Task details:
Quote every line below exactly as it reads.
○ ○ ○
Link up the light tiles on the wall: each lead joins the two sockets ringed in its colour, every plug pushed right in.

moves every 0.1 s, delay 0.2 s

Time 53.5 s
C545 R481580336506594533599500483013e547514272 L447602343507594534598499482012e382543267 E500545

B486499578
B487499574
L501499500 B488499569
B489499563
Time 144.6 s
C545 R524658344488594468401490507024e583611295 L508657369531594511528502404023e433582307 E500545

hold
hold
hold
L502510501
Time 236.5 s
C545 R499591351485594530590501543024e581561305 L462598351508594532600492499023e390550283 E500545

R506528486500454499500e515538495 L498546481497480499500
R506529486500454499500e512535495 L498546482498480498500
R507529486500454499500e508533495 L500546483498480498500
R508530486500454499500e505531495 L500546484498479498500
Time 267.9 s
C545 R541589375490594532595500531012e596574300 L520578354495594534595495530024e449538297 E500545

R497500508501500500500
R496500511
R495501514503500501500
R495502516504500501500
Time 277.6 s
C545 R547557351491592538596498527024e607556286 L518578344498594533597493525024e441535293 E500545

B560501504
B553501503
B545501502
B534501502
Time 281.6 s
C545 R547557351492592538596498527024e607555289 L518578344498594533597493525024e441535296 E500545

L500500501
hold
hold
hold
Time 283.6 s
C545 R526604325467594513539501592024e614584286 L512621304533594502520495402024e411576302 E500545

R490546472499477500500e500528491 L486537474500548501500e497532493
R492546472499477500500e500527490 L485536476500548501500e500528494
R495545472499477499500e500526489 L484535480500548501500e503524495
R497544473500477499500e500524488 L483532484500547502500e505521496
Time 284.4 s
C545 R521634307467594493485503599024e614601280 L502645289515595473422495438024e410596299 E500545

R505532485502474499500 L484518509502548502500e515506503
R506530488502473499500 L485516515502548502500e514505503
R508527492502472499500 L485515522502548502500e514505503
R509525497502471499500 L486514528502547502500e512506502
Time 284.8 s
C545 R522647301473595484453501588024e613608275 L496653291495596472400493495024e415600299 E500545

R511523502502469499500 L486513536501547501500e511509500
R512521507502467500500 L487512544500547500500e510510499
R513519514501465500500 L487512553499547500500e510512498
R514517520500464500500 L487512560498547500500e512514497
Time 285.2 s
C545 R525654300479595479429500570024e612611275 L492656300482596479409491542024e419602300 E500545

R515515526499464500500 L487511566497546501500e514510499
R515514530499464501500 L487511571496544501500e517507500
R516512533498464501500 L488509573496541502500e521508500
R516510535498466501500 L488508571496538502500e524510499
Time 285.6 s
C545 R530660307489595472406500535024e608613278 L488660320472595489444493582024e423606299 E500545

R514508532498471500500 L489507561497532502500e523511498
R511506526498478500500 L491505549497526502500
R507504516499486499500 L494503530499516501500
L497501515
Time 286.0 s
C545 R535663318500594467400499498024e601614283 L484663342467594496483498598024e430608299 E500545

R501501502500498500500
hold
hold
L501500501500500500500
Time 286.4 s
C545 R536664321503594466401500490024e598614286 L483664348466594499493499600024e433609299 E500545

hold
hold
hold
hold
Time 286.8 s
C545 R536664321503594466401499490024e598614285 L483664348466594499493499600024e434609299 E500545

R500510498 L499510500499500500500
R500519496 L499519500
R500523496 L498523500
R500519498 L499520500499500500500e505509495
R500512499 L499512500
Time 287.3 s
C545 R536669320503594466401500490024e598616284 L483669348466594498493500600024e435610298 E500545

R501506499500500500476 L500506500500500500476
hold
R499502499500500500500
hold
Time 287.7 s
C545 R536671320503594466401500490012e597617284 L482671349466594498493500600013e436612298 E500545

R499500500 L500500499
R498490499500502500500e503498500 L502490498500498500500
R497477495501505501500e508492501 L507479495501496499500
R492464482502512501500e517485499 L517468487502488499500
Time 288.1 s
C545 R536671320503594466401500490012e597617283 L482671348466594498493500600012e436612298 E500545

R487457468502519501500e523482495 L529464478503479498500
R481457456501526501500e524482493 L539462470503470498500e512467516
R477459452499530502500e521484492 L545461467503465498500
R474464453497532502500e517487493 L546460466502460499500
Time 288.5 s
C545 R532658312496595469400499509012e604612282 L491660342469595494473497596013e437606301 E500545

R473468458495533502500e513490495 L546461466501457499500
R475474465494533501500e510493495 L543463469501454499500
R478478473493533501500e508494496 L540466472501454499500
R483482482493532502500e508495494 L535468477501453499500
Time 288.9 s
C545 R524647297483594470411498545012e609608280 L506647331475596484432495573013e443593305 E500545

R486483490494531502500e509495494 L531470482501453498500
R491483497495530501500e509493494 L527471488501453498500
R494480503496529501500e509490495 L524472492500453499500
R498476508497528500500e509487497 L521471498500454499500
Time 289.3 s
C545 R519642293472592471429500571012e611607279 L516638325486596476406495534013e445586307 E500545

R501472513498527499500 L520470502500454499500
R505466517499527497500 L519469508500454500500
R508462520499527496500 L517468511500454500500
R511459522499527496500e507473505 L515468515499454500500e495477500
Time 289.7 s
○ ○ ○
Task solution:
Link up the light tiles on the wall: each lead joins the two sockets ringed in its colour, every plug pushed right in.

moves every 0.1 s, delay 0.2 s

Time 53.5 s
C545 R481580336506594533599500483013e547514272 L447602343507594534598499482012e382543267 E500545

B486499578
B487499574
L501499500 B488499569
B489499563
Time 144.6 s
C545 R524658344488594468401490507024e583611295 L508657369531594511528502404023e433582307 E500545

hold
hold
hold
L502510501
Time 236.5 s
C545 R499591351485594530590501543024e581561305 L462598351508594532600492499023e390550283 E500545

R506528486500454499500e515538495 L498546481497480499500
R506529486500454499500e512535495 L498546482498480498500
R507529486500454499500e508533495 L500546483498480498500
R508530486500454499500e505531495 L500546484498479498500
Time 267.9 s
C545 R541589375490594532595500531012e596574300 L520578354495594534595495530024e449538297 E500545

R497500508501500500500
R496500511
R495501514503500501500
R495502516504500501500
Time 277.6 s
C545 R547557351491592538596498527024e607556286 L518578344498594533597493525024e441535293 E500545

B560501504
B553501503
B545501502
B534501502
Time 281.6 s
C545 R547557351492592538596498527024e607555289 L518578344498594533597493525024e441535296 E500545

L500500501
hold
hold
hold
Time 283.6 s
C545 R526604325467594513539501592024e614584286 L512621304533594502520495402024e411576302 E500545

R490546472499477500500e500528491 L486537474500548501500e497532493
R492546472499477500500e500527490 L485536476500548501500e500528494
R495545472499477499500e500526489 L484535480500548501500e503524495
R497544473500477499500e500524488 L483532484500547502500e505521496
Time 284.4 s
C545 R521634307467594493485503599024e614601280 L502645289515595473422495438024e410596299 E500545

R505532485502474499500 L484518509502548502500e515506503
R506530488502473499500 L485516515502548502500e514505503
R508527492502472499500 L485515522502548502500e514505503
R509525497502471499500 L486514528502547502500e512506502
Time 284.8 s
C545 R522647301473595484453501588024e613608275 L496653291495596472400493495024e415600299 E500545

R511523502502469499500 L486513536501547501500e511509500
R512521507502467500500 L487512544500547500500e510510499
R513519514501465500500 L487512553499547500500e510512498
R514517520500464500500 L487512560498547500500e512514497
Time 285.2 s
C545 R525654300479595479429500570024e612611275 L492656300482596479409491542024e419602300 E500545

R515515526499464500500 L487511566497546501500e514510499
R515514530499464501500 L487511571496544501500e517507500
R516512533498464501500 L488509573496541502500e521508500
R516510535498466501500 L488508571496538502500e524510499
Time 285.6 s
C545 R530660307489595472406500535024e608613278 L488660320472595489444493582024e423606299 E500545

R514508532498471500500 L489507561497532502500e523511498
R511506526498478500500 L491505549497526502500
R507504516499486499500 L494503530499516501500
L497501515
Time 286.0 s
C545 R535663318500594467400499498024e601614283 L484663342467594496483498598024e430608299 E500545

R501501502500498500500
hold
hold
L501500501500500500500
Time 286.4 s
C545 R536664321503594466401500490024e598614286 L483664348466594499493499600024e433609299 E500545

hold
hold
hold
hold
Time 286.8 s
C545 R536664321503594466401499490024e598614285 L483664348466594499493499600024e434609299 E500545

R500510498 L499510500499500500500
R500519496 L499519500
R500523496 L498523500
R500519498 L499520500499500500500e505509495
R500512499 L499512500
Time 287.3 s
C545 R536669320503594466401500490024e598616284 L483669348466594498493500600024e435610298 E500545

R501506499500500500476 L500506500500500500476
hold
R499502499500500500500
hold
Time 287.7 s
C545 R536671320503594466401500490012e597617284 L482671349466594498493500600013e436612298 E500545

R499500500 L500500499
R498490499500502500500e503498500 L502490498500498500500
R497477495501505501500e508492501 L507479495501496499500
R492464482502512501500e517485499 L517468487502488499500
Time 288.1 s
C545 R536671320503594466401500490012e597617283 L482671348466594498493500600012e436612298 E500545

R487457468502519501500e523482495 L529464478503479498500
R481457456501526501500e524482493 L539462470503470498500e512467516
R477459452499530502500e521484492 L545461467503465498500
R474464453497532502500e517487493 L546460466502460499500
Time 288.5 s
C545 R532658312496595469400499509012e604612282 L491660342469595494473497596013e437606301 E500545

R473468458495533502500e513490495 L546461466501457499500
R475474465494533501500e510493495 L543463469501454499500
R478478473493533501500e508494496 L540466472501454499500
R483482482493532502500e508495494 L535468477501453499500
Time 288.9 s
C545 R524647297483594470411498545012e609608280 L506647331475596484432495573013e443593305 E500545

R486483490494531502500e509495494 L531470482501453498500
R491483497495530501500e509493494 L527471488501453498500
R494480503496529501500e509490495 L524472492500453499500
R498476508497528500500e509487497 L521471498500454499500
Time 289.3 s
C545 R519642293472592471429500571012e611607279 L516638325486596476406495534013e445586307 E500545

R501472513498527499500 L520470502500454499500
R505466517499527497500 L519469508500454500500
R508462520499527496500 L517468511500454500500
R511459522499527496500e507473505 L515468515499454500500e495477500
Time 289.7 s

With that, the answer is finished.